Les Sept Maux qui Étranglent le Sénégal selon Boubacar Kamara


Lors de son intervention dans l’émission L’opinion sur Walf, Boubacar Kamara a délivré un message puissant et engagé en identifiant avec précision les sept maux qui minent l’essor du Sénégal. Tout d’abord, il a pointé du doigt la manipulation de la Constitution, traitée comme un simple « morsotayukaay », une pratique qui consiste à changer la Constitution à des fins personnelles ou politiques, sapant ainsi les bases démocratiques du pays. Cette manipulation peut conduire à des crises politiques et institutionnelles, compromettant la stabilité du Sénégal.

Ensuite, Kamara a mis en lumière les menaces persistantes pesant sur la paix, la sécurité et la justice dans le pays. Les conflits internes et les défis sécuritaires, notamment dans les régions frontalières, constituent des obstacles majeurs au développement et au bien-être des citoyens. L’absence d’un système judiciaire intègre et efficace entrave également l’accès à une justice équitable pour tous.

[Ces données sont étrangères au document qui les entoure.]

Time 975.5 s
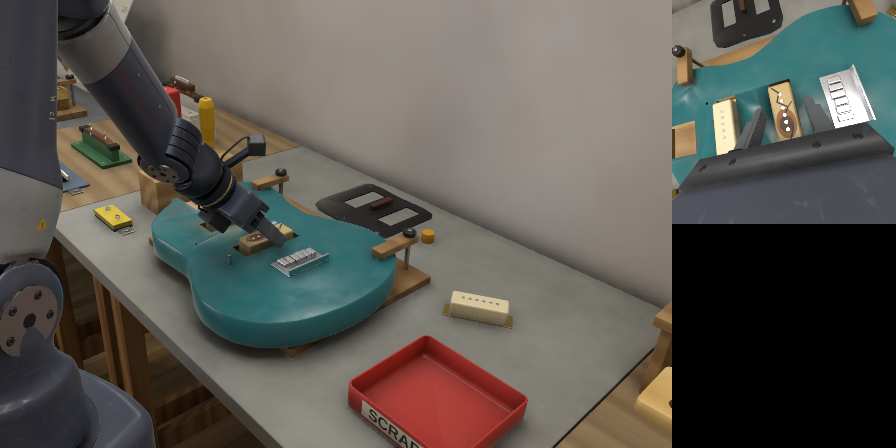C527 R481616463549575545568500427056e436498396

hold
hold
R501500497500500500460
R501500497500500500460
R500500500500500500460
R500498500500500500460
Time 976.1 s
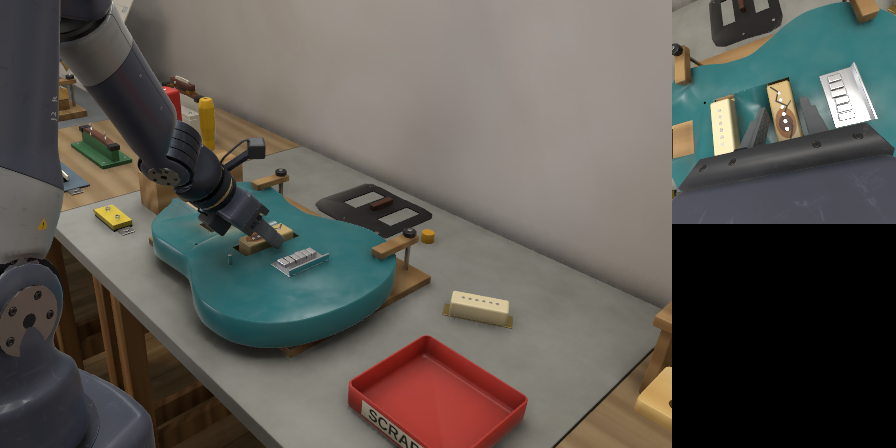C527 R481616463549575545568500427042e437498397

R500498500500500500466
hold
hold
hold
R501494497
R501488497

Un autre maillon faible identifié par Kamara est l’instabilité du système électoral. Le manque d’intégrité et de stabilité dans le processus électoral peut compromettre la légitimité des institutions et la confiance du peuple envers les décideurs politiques. Les élections libres et équitables sont essentielles pour garantir une gouvernance démocratique et transparente.

Par ailleurs, le chômage massif des jeunes est un problème majeur au Sénégal. Cette situation désespérante conduit à des conséquences tragiques, notamment l’émigration irrégulière, où de nombreux jeunes risquent leur vie dans l’espoir de trouver de meilleures opportunités à l’étranger. Cette réalité est un appel à l’action pour créer des emplois durables et des perspectives d’avenir pour la jeunesse sénégalaise.

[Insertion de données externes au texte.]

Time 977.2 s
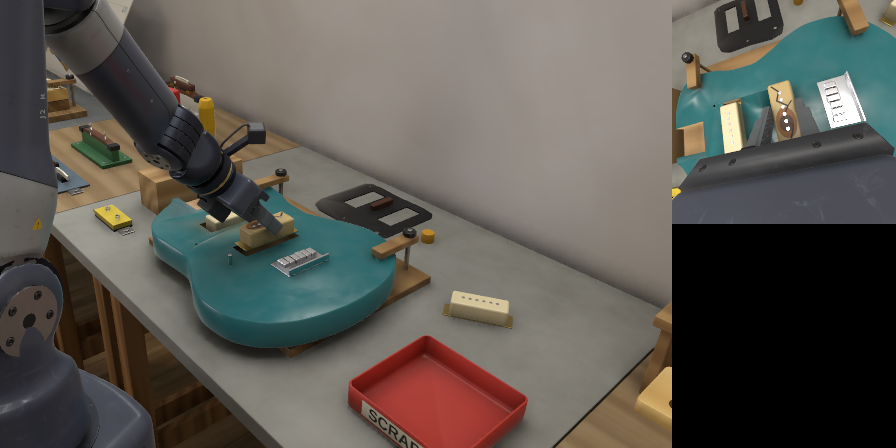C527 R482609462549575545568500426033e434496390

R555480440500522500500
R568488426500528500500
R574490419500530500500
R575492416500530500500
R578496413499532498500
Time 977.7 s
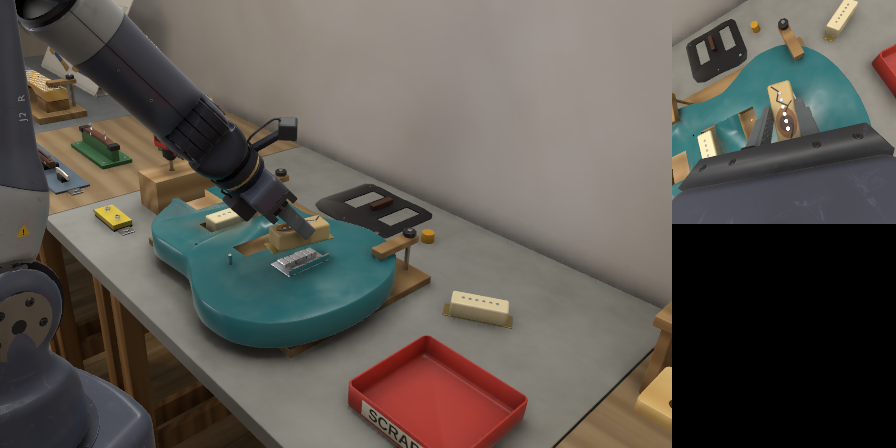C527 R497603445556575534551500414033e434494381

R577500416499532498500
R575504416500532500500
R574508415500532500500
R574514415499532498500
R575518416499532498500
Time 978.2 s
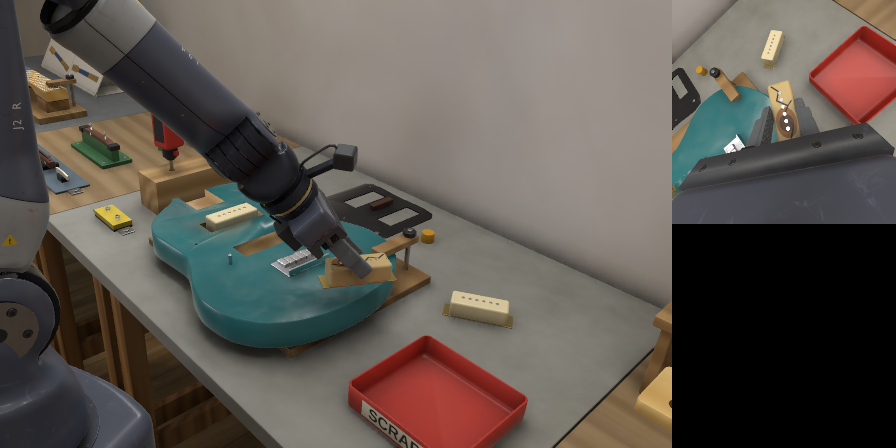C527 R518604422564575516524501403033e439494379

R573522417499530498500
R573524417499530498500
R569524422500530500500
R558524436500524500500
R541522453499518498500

Kamara a également pointé du doigt la politique politicienne centrée sur la recherche du profit personnel. Les décisions politiques motivées par des intérêts personnels plutôt que l’intérêt général ont des répercussions désastreuses sur les institutions publiques, affaiblissant l’administration et la justice. Une telle culture politique nuit à la mise en œuvre de politiques et de programmes bénéfiques pour la population.

Enfin, le dernier fléau mis en avant par Kamara est la corruption endémique et le manque de respect dans la société sénégalaise. La corruption mine l’économie, nuit à l’efficacité des services publics et crée un climat d’injustice sociale. Le manque de respect mutuel compromet la cohésion sociale et entrave la construction d’une communauté solidaire et unie.

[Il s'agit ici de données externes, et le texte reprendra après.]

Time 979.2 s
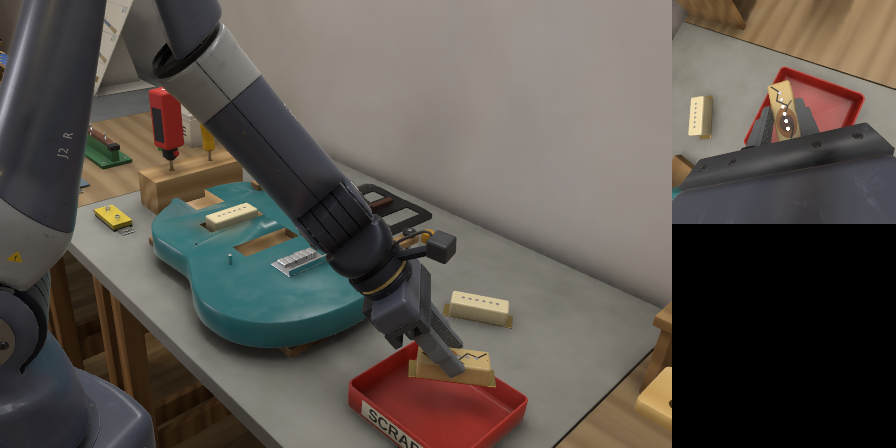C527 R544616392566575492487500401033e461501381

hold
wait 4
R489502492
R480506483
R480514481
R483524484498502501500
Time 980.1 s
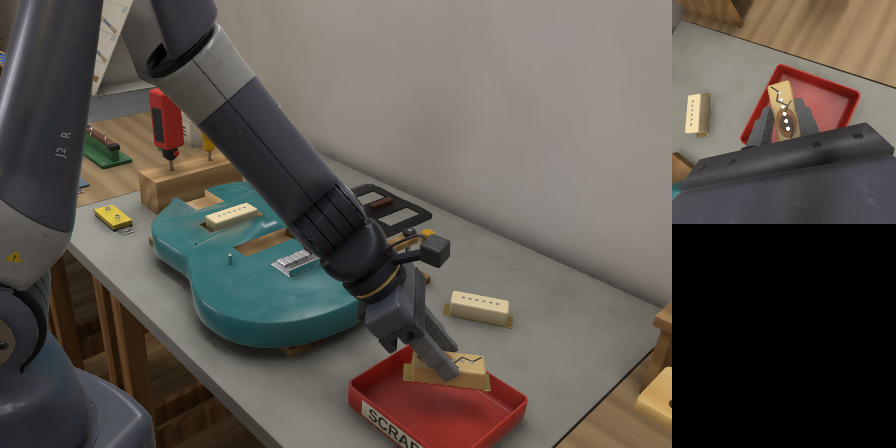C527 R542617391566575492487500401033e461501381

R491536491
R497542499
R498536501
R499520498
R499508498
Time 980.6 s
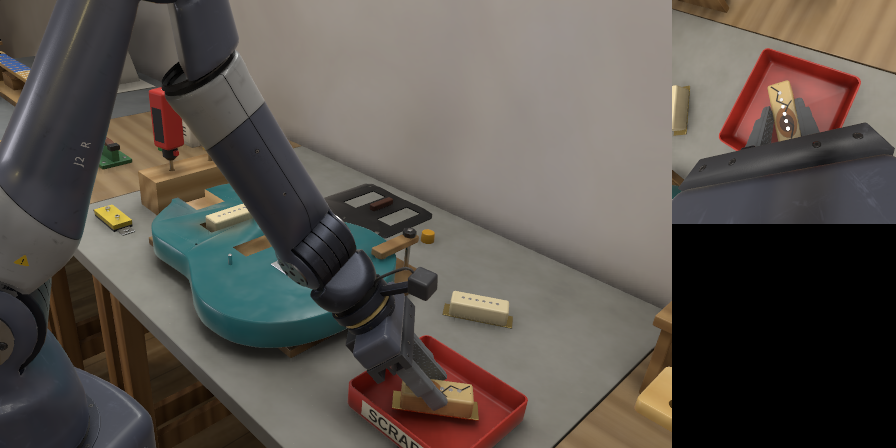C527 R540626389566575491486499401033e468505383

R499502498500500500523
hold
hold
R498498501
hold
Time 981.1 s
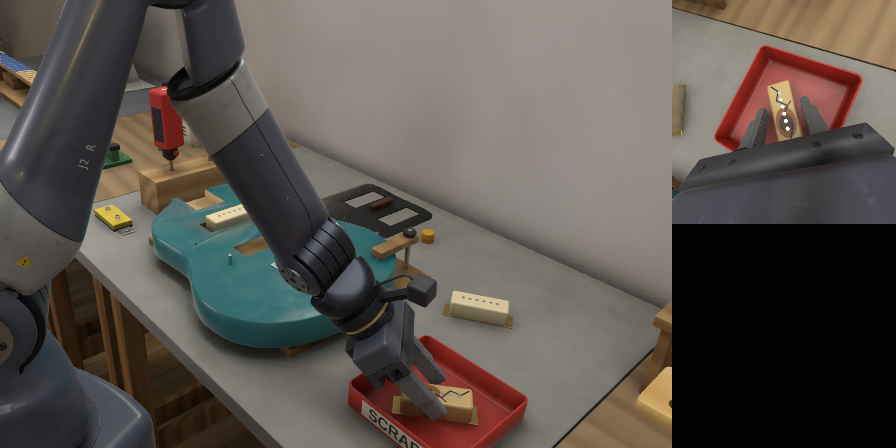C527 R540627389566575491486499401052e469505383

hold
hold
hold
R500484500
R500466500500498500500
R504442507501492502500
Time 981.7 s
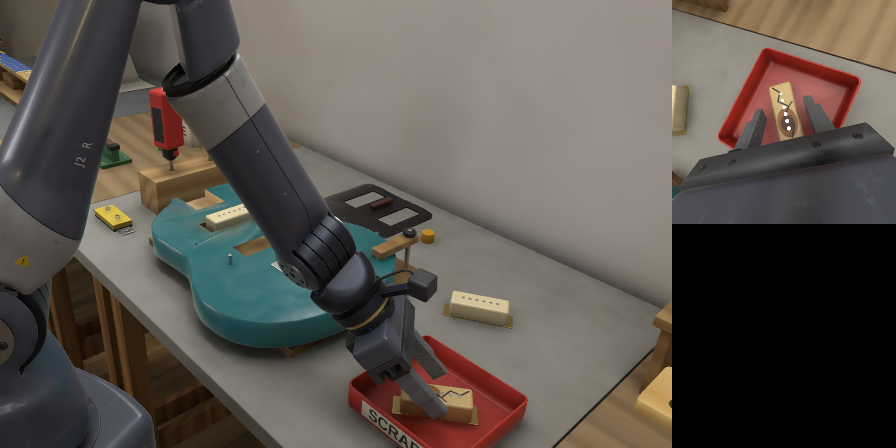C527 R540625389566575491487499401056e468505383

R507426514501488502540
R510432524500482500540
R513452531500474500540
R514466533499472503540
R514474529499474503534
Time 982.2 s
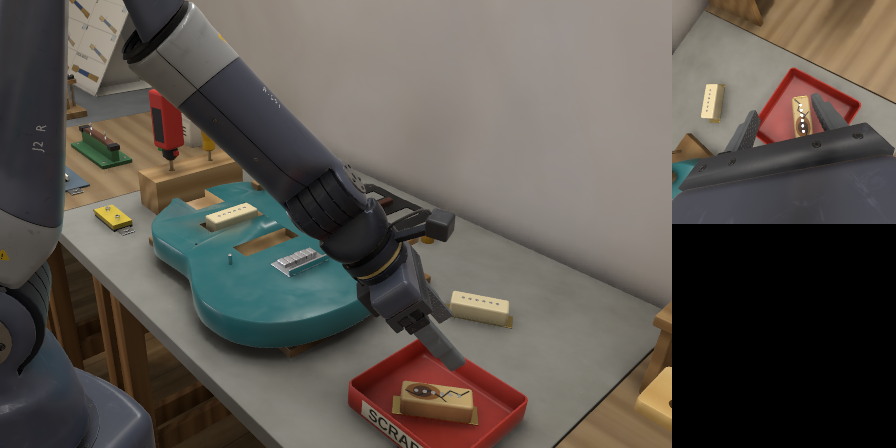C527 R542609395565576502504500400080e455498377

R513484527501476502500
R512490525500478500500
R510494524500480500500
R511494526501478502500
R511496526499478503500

En identifiant ces sept maux, Boubacar Kamara en appelle à une prise de conscience collective et à des actions concrètes pour surmonter ces défis majeurs. Il souligne l’importance de la responsabilité politique, de la transparence et de l’intégrité pour bâtir un avenir plus prospère et équitable pour le Sénégal et ses citoyens. Ce cri d’alarme devrait servir de catalyseur pour mobiliser toutes les forces vives du pays en faveur du changement et du progrès.